Читаем Дьявольский союз. Пакт Гитлера – Сталина, 1939–1941 полностью

Немецкие чиновники передавали своим советским коллегам списки с именами тех немецких, австрийских и чешских граждан, которые, по их предположениям, бежали в СССР. НКВД сверялся с собственными архивами, чтобы выяснить судьбу людей, занесенных в списки, и если среди них находились еще живые, их повторно хватали и высылали. Что любопытно, некоторым узникам давали немного пожить в Москве, чтобы там они чуть-чуть «отъелись» после суровой лагерной жизни. Отто Раабе вспоминал, как ему и другим заключенным довелось пожить в столице – с перьевыми подушками, простынями и хорошей кормежкой. К ним даже приставили портного и сапожника – чтобы было в чем возвращаться в Германию. Наверное, неудивительно, что многие узники совсем не хотели уезжать, но им объявили, что выбора нет. По настоянию Германии их должны были отправить поездами прямо на пограничные пункты на новой германо-советской границе в оккупированной Польше, чтобы таким образом пресечь возможные попытки побега. Всего таким способом было возвращено в Германию около трехсот пятидесяти человек229.

Одной из депортированных стала Маргарете Бубер-Нойман, жена видного немецкого коммуниста Хайнца Ноймана, бежавшего в Советский Союз в 1935 году. В 1937 году ее мужа арестовали и расстреляли, а Маргарете приговорили к пяти годам лагерей. Потом, в январе 1940-го, ее вновь арестовали и привезли на допрос в печально знаменитую Бутырскую тюрьму в Москве.
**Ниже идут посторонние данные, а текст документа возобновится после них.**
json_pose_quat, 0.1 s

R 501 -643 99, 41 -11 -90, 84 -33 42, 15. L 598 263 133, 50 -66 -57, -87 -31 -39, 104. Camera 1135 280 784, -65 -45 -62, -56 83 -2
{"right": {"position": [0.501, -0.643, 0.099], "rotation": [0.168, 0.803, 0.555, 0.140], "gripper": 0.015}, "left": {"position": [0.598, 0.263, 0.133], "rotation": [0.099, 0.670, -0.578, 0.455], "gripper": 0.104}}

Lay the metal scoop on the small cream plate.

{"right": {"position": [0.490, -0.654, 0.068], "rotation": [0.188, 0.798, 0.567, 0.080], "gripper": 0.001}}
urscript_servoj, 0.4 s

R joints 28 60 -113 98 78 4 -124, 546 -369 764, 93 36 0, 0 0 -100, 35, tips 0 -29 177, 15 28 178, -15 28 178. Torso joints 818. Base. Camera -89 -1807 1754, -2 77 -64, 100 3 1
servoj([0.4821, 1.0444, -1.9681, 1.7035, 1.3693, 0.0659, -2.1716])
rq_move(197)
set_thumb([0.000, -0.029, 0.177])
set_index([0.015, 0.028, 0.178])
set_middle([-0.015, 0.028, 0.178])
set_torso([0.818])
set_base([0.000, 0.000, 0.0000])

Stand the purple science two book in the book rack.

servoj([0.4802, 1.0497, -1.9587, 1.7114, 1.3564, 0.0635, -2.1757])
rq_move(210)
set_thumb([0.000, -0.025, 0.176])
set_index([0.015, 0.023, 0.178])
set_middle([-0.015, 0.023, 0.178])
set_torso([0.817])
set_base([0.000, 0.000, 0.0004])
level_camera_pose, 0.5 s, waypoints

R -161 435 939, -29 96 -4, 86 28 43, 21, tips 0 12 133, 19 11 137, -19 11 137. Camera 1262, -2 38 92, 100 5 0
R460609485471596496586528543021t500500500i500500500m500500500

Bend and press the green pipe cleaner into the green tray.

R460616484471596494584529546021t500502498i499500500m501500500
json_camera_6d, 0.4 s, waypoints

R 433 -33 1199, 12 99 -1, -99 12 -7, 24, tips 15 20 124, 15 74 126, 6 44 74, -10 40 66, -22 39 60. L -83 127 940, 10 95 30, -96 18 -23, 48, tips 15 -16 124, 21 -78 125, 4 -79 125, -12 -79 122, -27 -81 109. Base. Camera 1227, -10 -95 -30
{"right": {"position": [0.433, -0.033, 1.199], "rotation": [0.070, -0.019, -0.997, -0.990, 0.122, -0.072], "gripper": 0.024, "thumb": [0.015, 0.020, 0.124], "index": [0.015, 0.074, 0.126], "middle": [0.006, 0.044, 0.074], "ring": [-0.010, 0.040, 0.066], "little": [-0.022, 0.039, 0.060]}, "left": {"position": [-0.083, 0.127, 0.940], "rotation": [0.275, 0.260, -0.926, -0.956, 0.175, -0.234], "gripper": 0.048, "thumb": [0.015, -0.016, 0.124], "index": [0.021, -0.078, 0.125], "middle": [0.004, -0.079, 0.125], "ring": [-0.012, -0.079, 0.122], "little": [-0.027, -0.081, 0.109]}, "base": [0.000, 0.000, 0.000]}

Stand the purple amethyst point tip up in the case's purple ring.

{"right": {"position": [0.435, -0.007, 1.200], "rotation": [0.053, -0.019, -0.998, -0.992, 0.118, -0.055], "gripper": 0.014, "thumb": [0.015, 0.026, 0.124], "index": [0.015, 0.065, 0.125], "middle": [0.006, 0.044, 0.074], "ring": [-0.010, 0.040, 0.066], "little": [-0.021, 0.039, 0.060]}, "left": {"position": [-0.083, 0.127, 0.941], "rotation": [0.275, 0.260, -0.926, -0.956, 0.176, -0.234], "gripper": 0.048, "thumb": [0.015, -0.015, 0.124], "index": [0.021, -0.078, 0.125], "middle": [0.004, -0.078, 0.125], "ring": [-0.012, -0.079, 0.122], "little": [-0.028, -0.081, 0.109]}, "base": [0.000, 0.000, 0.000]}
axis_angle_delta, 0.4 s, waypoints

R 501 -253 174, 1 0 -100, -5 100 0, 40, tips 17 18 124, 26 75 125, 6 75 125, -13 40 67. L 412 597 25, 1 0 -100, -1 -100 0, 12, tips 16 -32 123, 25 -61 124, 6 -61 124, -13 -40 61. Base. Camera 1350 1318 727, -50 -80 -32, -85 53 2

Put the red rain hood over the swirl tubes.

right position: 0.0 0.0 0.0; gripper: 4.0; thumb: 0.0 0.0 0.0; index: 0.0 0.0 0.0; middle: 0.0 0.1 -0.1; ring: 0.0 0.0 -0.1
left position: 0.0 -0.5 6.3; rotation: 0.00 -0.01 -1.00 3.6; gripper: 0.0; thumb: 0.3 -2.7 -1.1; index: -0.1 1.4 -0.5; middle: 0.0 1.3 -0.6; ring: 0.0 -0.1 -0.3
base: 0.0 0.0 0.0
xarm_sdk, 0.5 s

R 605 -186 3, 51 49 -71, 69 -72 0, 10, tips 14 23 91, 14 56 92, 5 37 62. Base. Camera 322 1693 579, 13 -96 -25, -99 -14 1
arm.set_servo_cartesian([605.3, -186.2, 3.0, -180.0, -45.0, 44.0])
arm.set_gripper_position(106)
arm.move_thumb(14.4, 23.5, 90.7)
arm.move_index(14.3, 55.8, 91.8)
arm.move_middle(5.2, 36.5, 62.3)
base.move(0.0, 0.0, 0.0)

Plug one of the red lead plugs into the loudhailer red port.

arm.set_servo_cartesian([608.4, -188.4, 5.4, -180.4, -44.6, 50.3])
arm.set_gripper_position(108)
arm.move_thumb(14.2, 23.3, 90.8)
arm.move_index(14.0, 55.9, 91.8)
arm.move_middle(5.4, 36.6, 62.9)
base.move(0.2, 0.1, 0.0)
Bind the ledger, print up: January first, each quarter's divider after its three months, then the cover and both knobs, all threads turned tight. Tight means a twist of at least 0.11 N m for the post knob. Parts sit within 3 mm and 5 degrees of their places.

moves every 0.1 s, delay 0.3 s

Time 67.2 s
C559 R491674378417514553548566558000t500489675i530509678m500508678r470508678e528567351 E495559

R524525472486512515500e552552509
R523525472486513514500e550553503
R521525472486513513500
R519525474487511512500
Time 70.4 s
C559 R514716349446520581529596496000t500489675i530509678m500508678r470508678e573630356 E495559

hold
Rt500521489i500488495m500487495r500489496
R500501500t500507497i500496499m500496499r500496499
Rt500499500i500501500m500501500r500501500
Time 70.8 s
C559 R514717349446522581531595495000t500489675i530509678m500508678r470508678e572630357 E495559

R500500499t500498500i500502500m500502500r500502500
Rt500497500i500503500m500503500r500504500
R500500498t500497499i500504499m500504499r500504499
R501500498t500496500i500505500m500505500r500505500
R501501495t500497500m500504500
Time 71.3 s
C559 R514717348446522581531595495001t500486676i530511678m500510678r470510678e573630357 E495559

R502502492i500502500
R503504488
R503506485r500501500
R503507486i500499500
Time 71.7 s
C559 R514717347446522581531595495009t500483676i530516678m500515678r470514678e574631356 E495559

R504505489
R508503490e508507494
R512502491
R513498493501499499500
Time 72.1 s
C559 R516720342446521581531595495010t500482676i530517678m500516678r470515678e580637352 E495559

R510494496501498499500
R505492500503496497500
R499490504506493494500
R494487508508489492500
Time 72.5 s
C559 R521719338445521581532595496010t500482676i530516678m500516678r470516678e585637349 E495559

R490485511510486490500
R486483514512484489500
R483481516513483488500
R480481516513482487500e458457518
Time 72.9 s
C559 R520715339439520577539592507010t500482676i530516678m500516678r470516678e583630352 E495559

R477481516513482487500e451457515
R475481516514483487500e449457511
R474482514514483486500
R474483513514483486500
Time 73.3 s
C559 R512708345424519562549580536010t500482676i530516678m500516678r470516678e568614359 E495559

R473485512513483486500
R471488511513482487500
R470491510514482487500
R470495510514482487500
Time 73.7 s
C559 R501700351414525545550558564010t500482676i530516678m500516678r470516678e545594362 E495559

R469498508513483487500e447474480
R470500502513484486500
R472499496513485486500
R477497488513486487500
В следующем месяце ее депортировали, вместе с другими двадцатью девятью заключенными, в Германию, для чего привезли на поезде в Брест. «Мы вышли на русской стороне Брест-Литовского моста», – вспоминала она. Группа энкавэдэшников ушла по железнодорожному мосту на другую сторону и через некоторое время вернулась с эсэсовцами. «Командир эсэсовцев и начальник энкавэдэшников поприветствовали друг друга. Русский… вынул документы из блестящего кожаного портфеля и принялся зачитывать имена. Я расслышала только свое имя: «Маргарита Генриховна Бубер-Нойман»». Ее передали эсэсовцам. Переходя мост, она не удержалась и бросила прощальный взгляд на коммунистическое «убежище», предавшее ее: «Энкавэдэшники стояли и смотрели нам вслед. А за ними простиралась Советская Россия. Я с горечью перебирала в уме все эти сакраментальные коммунистические фразы: «родина тружеников», «оплот социализма», «прибежище гонимых»"230. Теперь ей, уже ветерану знаменитого Карлага – Карагандинского исправительно-трудового лагеря, – предстояло провести еще пять лет в концлагере Равенсбрюк.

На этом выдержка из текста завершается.